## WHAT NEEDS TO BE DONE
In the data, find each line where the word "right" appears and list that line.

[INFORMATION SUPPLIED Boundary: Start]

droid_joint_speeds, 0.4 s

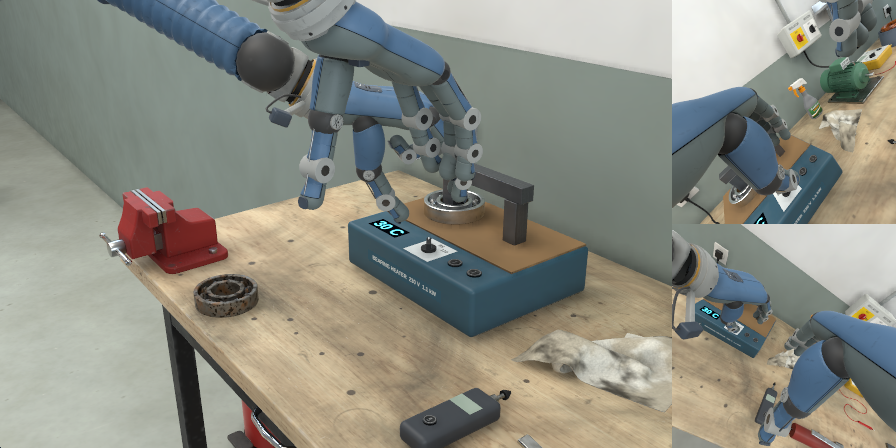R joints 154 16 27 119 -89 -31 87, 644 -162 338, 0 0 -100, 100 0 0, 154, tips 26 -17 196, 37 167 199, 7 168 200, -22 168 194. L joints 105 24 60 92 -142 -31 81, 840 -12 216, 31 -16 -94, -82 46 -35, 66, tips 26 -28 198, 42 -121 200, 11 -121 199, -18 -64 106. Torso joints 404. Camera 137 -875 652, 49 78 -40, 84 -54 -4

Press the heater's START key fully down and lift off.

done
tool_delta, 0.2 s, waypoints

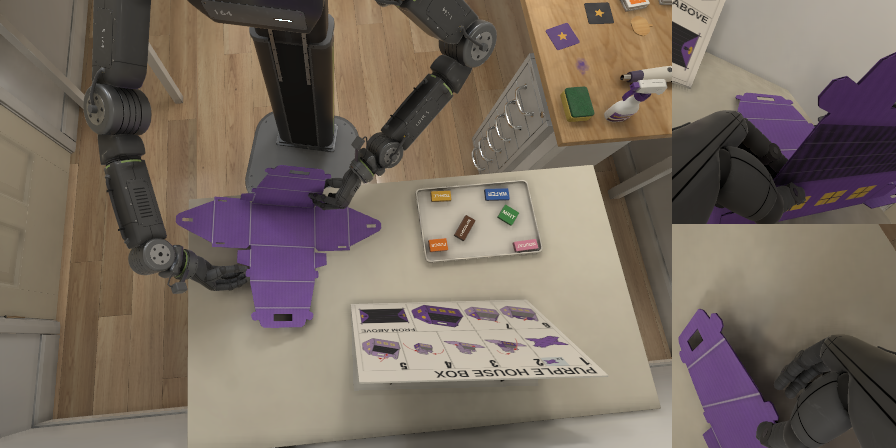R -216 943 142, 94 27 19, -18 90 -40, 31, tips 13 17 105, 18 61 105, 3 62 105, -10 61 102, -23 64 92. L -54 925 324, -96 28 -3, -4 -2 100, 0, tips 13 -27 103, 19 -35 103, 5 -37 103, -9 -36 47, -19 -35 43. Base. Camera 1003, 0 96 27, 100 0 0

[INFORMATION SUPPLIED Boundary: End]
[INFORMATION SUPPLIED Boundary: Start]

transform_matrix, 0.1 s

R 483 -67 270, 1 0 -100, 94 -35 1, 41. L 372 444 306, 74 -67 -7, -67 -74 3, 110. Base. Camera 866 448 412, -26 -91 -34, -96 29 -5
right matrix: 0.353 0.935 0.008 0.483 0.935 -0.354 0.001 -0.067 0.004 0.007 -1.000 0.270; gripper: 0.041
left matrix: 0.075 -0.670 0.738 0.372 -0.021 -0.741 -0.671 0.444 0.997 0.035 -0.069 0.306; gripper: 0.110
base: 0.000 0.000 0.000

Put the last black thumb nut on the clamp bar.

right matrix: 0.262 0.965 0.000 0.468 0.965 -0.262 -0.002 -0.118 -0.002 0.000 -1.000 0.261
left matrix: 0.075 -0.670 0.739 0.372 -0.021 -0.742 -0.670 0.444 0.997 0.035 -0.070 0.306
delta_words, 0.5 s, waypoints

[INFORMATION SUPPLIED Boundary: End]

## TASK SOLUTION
right matrix: 0.353 0.935 0.008 0.483 0.935 -0.354 0.001 -0.067 0.004 0.007 -1.000 0.270; gripper: 0.041
right matrix: 0.262 0.965 0.000 0.468 0.965 -0.262 -0.002 -0.118 -0.002 0.000 -1.000 0.261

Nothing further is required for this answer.